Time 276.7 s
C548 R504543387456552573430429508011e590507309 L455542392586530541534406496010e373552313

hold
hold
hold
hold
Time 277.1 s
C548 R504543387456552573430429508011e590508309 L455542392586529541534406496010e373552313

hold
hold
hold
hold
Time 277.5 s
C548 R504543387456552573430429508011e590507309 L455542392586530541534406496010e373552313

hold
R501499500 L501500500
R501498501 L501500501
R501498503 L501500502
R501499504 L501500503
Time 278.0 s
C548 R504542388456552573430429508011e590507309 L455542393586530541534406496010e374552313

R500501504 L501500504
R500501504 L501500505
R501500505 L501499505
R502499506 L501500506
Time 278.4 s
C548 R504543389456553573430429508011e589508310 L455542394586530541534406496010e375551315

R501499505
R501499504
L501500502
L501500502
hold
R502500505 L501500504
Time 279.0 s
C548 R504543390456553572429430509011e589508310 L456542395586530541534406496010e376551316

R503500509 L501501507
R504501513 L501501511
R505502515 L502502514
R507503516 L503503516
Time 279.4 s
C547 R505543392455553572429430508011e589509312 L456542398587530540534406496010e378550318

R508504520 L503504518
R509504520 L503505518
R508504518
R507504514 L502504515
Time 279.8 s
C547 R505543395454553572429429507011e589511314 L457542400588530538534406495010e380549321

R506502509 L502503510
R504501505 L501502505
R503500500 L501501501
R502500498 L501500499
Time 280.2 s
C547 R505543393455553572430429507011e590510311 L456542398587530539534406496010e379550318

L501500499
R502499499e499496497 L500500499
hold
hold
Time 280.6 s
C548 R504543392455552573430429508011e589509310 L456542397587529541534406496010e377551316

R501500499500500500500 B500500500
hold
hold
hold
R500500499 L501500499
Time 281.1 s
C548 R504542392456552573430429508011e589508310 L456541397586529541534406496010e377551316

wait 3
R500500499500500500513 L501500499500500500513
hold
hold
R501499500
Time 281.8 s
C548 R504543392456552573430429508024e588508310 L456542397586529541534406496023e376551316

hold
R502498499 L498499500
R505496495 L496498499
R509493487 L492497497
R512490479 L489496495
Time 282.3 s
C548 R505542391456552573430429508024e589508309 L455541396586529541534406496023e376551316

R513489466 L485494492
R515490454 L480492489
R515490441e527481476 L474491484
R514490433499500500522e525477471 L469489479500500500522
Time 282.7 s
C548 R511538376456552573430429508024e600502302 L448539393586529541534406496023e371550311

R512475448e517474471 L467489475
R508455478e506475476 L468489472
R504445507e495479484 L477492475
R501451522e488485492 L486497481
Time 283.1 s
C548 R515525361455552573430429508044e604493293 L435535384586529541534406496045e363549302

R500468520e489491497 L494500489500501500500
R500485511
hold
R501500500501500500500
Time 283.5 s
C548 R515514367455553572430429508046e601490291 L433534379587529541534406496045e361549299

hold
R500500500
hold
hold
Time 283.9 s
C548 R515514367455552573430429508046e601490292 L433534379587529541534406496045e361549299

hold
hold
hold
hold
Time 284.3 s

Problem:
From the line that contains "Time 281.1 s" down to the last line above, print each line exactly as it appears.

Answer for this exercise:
Time 281.1 s
C548 R504542392456552573430429508011e589508310 L456541397586529541534406496010e377551316

wait 3
R500500499500500500513 L501500499500500500513
hold
hold
R501499500
Time 281.8 s
C548 R504543392456552573430429508024e588508310 L456542397586529541534406496023e376551316

hold
R502498499 L498499500
R505496495 L496498499
R509493487 L492497497
R512490479 L489496495
Time 282.3 s
C548 R505542391456552573430429508024e589508309 L455541396586529541534406496023e376551316

R513489466 L485494492
R515490454 L480492489
R515490441e527481476 L474491484
R514490433499500500522e525477471 L469489479500500500522
Time 282.7 s
C548 R511538376456552573430429508024e600502302 L448539393586529541534406496023e371550311

R512475448e517474471 L467489475
R508455478e506475476 L468489472
R504445507e495479484 L477492475
R501451522e488485492 L486497481
Time 283.1 s
C548 R515525361455552573430429508044e604493293 L435535384586529541534406496045e363549302

R500468520e489491497 L494500489500501500500
R500485511
hold
R501500500501500500500
Time 283.5 s
C548 R515514367455553572430429508046e601490291 L433534379587529541534406496045e361549299

hold
R500500500
hold
hold
Time 283.9 s
C548 R515514367455552573430429508046e601490292 L433534379587529541534406496045e361549299

hold
hold
hold
hold
Time 284.3 s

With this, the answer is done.